Se recupera la novela inédita ‘Las aguas de la noche’ de un escritor que permaneció oculto por el gran respeto que tenía a la literatura y por estar a la sombra de grandes como Valente y Goytisolo
Poco antes de morir José Guirao —Pepe para los amigos— reunió a su círculo más cercano y le contó dónde guardaba todo aquello que había escrito durante su vida y que nunca había publicado. Las letras dormían en diferentes pendrives y ordenadores, también en todos los cuadernos que le gustaba comprar, en la casa de Madrid, en su pueblo Pulpí, Almería, en La Vera, Cáceres, un refugio donde cuidaba su jardín japonés, paseaba con los perros y escribía para que nadie le leyera. Por ahí se encontraba desperdigada una obra dispersa e inconclusa consistente en poemas de juventud, apuntes, notas, alguna obra teatral, algún intento de novela. “Haced con ello lo que creáis conveniente”, les dijo.

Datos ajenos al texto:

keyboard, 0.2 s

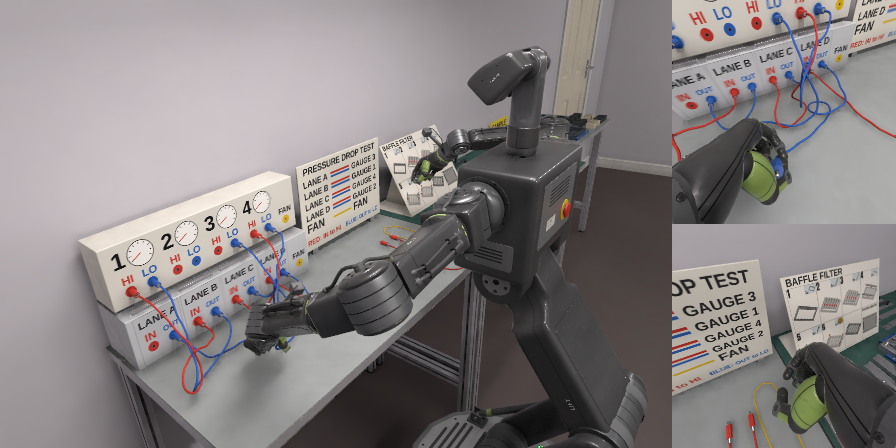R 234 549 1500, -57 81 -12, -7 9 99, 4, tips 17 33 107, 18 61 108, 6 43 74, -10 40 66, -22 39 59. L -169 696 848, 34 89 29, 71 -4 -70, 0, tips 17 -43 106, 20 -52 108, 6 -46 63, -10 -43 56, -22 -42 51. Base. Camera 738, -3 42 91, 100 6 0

Guirao (Pulpí, 1959 – Madrid, 2022), uno de los más sólidos gestores culturales que ha dado España, director del museo Reina Sofía, creador de La Casa Encendida, director de la Fundación Montemadrid, finalmente ministro de Cultura y Deportes, falleció en 2022 —maldito cáncer— a los 63 años. Se dedicó, fundamentalmente, a hacer brillar a otros, a hacer la cultura accesible al público, a permanecer en un segundo plano. Ahora quizás se sintiera incómodo siendo él mismo el creador al que apuntan los focos y las letras: se publica por primera vez un texto suyo, la novela Las aguas de la noche (Pre-Textos). Es curioso que el libro comience con la frase: “Nunca supo escribir historias”. Resulta que Guirao sí sabía.